“Mais c’est bien Babida le bûcheron, l’étrilleur du monstre de la montagne interdite. Il lui avait été attribué la plus haute médaille d’honneur et de mérite par le Grand Batang IV, prédécesseur et père de l’empereur régnant pour sa bravoure et son action héroïque lorsque la nation fut attaquée il y a de cela quinze ans par la terreur de la colline maudite.” L’oncle maternel de Suzie lui révéla le passé.
“Nom d’une pipe ! C’est bien lui, Bibi,” confirma grande mamie à son fils. Les yeux lui sortirent de l’orbite, si grandement estomaquée fut-elle.
“Oui, maman! Il n’y a aucun à cela.” Oncle Bibi abonda dans le sens de la vieille femme.
À peine la vraie identité de Babida fut déclinée que les voisins l’encerclèrent puis l’enlacèrent tout en scandant son nom.
“Babida le bûcheron, le sauveur du peuple Batang, l’étrilleur du monstre de la montagne interdite,” chantaient-ils.
Surprise par le témoignage de son oncle, Suzie fut frappée de curiosité. Et alors que la foule tournait autour de Babida et lui vouait un culte, elle commença confuse, une série de questions à l’endroit du frère aîné de sa feue maman.
“Mais oncle Bibi, je ne comprends pas. Où est donc cette montagne interdite ? Je n’en ai jamais entendu parler.

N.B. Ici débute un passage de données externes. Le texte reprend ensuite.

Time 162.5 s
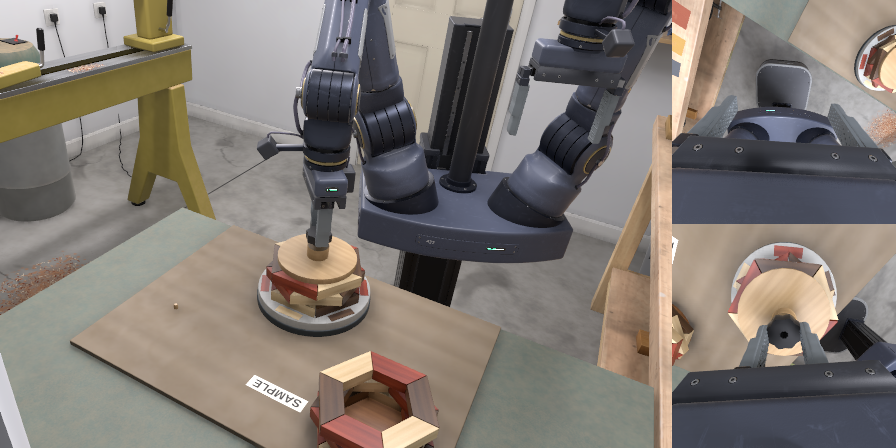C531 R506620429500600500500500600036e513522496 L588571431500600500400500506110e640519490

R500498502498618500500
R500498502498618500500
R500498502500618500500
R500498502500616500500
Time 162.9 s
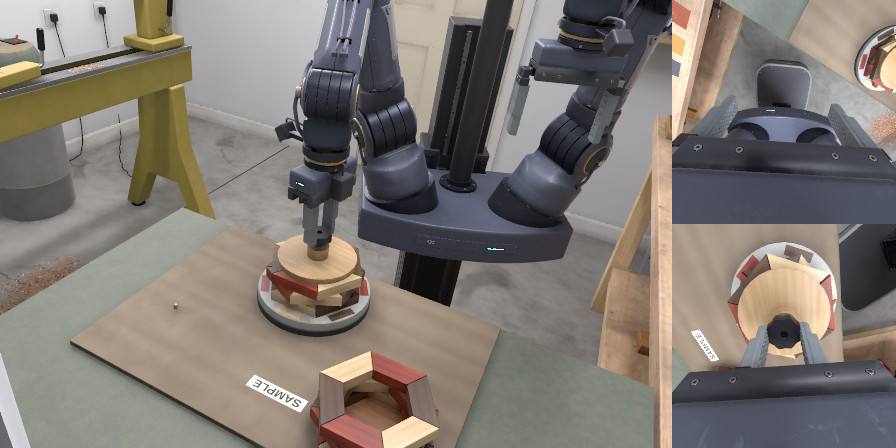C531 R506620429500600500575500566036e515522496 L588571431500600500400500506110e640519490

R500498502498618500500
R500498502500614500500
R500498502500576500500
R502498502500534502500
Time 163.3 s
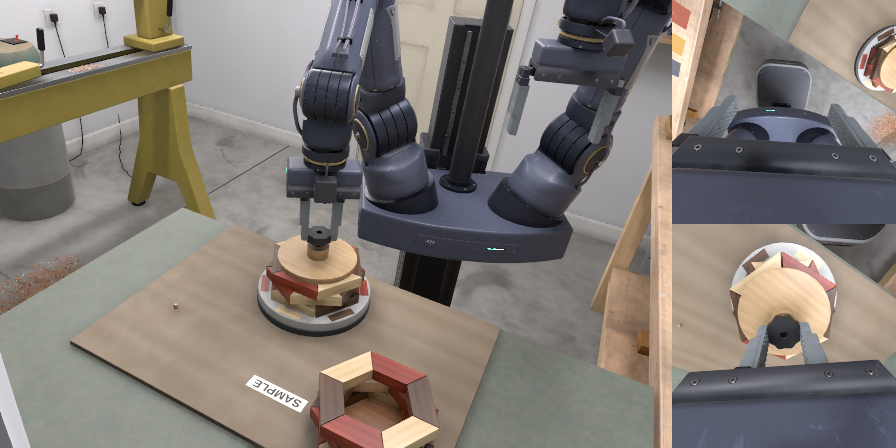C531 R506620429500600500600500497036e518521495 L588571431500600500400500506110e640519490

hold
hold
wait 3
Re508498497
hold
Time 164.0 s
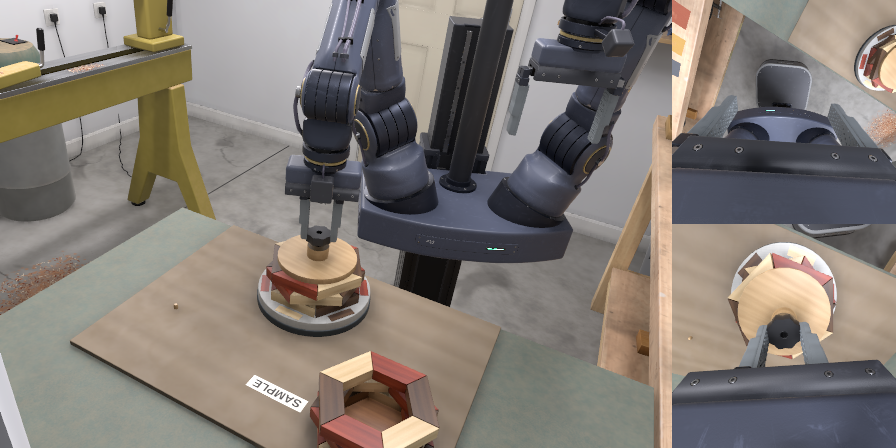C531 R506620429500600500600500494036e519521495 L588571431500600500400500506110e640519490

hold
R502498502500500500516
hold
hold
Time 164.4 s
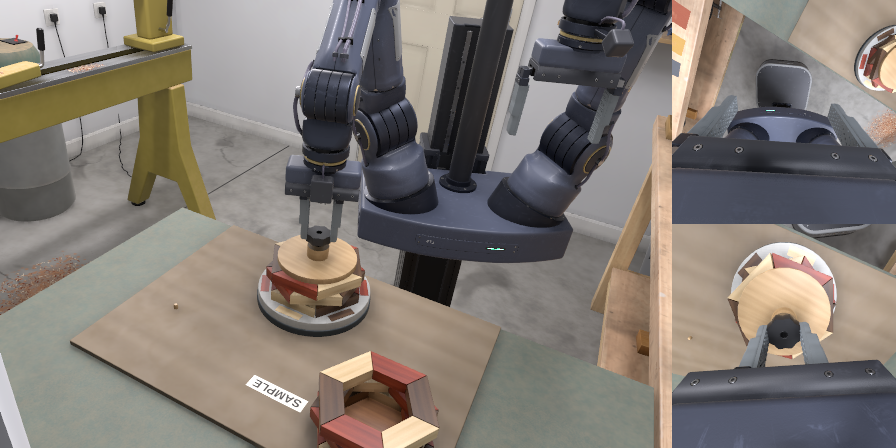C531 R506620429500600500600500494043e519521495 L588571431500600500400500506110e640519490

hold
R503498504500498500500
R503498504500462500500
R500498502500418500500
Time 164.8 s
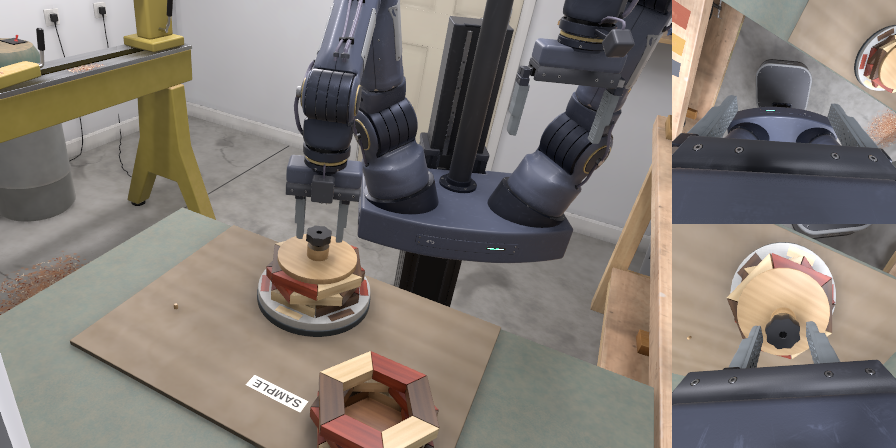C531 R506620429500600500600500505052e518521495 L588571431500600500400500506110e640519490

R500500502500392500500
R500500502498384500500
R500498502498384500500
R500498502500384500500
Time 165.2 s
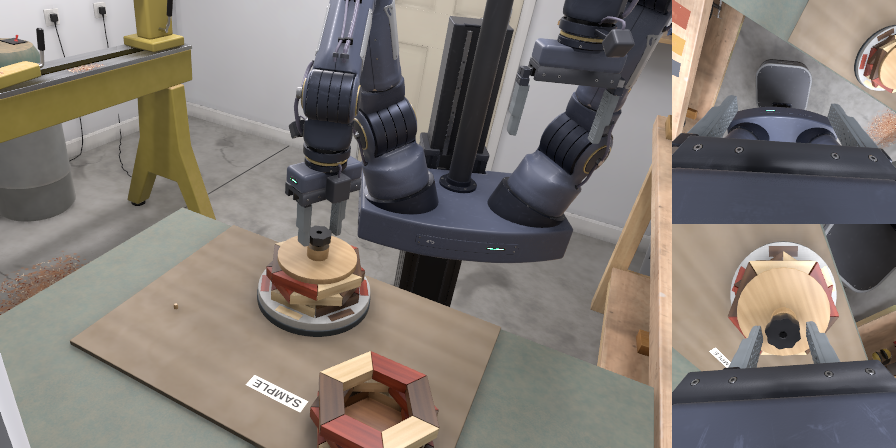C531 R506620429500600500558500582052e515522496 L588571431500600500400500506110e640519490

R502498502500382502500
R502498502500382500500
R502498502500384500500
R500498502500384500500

Et pourtant, je vis sur cette terre depuis dix-huit ans.” Suzie s’adressa à son oncle qui lui accordait toute son attention.
Elle poursuivit son développement : “Tu as affirmé que l’agression du monstre s’est produite il y a une quinzaine d’années. Ce qui veut dire que j’avais trois ans d’âge à l’époque. Et donc, j’ai vécu le triste événement. Seulement, au moment où nous dialoguons, je n’en ai aucun souvenir. Comment cela se fait-il ?”
Oncle Bibi resta bouche cousue alors qu’elle prolongeait un peu plus son élaboration : “Pourquoi n’ai-je jamais été au courant de l’existence de cet homme, Babida le bûcheron ? Les héros de cet empire sont-ils proscrits d’apparition ou de mention publiques ? Ce qui serait bien évidemment aberrant.”
La litanie de Suzie étant enfin achevée, son oncle s’éclaircit la voix et répondit : “Eh ben, écoute-moi bien ma petite chérie !”
Et soudain…un puissant coup de tonnerre éclata et une obscurité paranormale s’accapara des lieux. Des gouttes de pluie se mirent à tomber. La foule qui tournoyait autour du bûcheron se dispersa. Il fut abandonné au milieu du jardin. Grande mamie retourna à l’intérieur du chalet et invita Suzie et oncle Bibi à la suivre mais ceux-ci l’ignorèrent. L’orage s’intensifia.
Oncle Bibi entra alors dans une rétrospective.